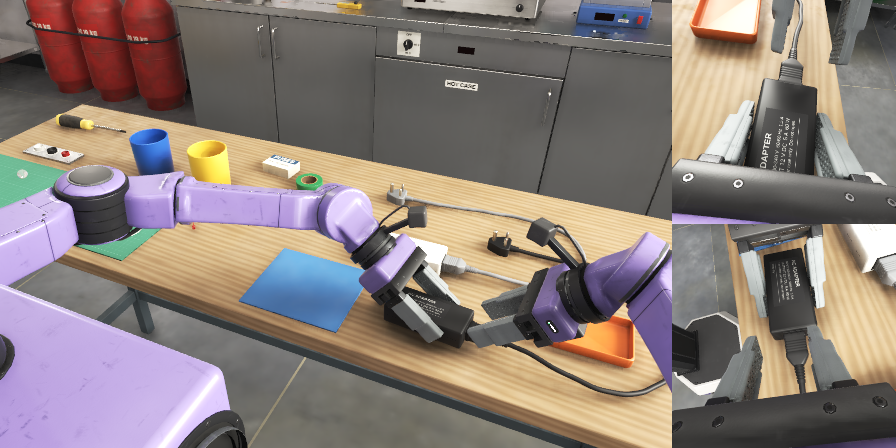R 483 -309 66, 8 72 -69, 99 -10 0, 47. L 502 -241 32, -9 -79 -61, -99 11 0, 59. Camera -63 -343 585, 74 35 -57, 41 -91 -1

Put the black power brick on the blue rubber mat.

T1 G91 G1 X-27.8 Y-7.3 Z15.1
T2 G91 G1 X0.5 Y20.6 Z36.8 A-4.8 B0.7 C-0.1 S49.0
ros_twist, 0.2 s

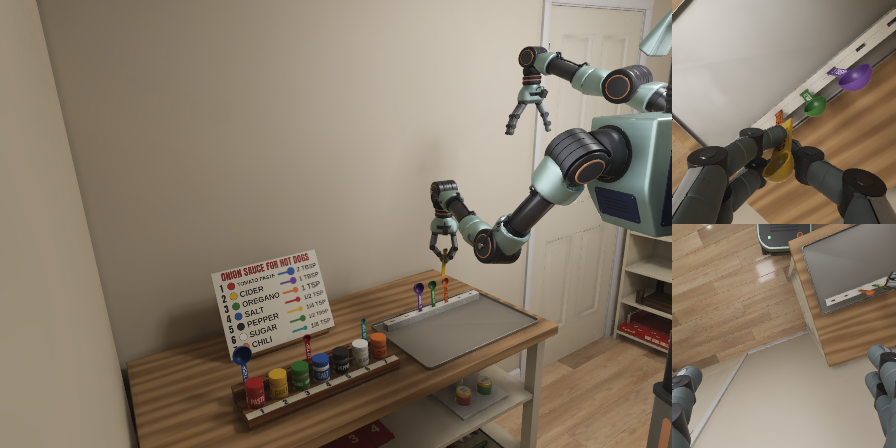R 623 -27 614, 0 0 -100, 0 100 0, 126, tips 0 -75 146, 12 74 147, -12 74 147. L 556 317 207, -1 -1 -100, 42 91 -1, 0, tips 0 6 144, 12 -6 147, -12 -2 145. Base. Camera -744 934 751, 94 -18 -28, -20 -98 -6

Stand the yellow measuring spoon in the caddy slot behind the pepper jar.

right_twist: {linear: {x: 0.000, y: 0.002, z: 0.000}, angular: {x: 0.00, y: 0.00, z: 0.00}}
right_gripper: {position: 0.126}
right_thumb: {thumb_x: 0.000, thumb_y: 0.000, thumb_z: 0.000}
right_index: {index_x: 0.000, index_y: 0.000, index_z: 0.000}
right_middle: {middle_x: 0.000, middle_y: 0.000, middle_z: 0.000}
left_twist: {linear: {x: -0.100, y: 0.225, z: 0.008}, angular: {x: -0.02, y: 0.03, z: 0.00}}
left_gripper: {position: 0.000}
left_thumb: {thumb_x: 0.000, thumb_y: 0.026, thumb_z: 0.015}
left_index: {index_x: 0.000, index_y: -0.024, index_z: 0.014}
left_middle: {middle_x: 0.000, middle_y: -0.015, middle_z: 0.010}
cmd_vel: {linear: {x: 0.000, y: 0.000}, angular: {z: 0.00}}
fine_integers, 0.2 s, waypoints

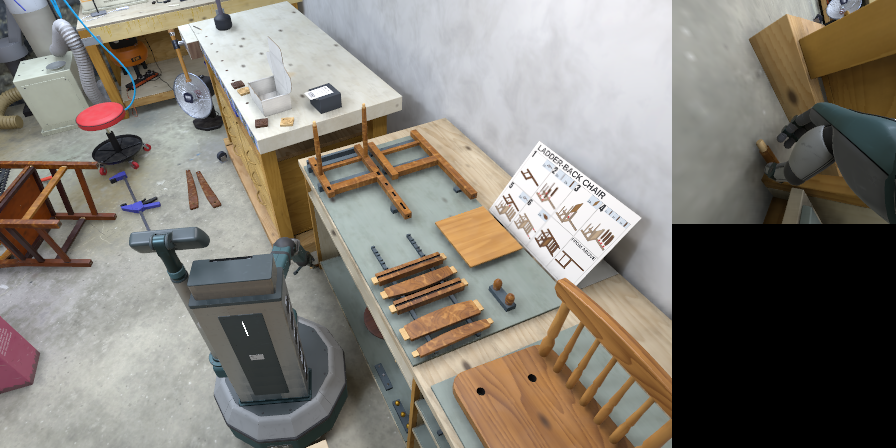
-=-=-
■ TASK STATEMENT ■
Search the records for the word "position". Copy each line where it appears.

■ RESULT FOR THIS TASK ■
right_gripper: {position: 0.126}
left_gripper: {position: 0.000}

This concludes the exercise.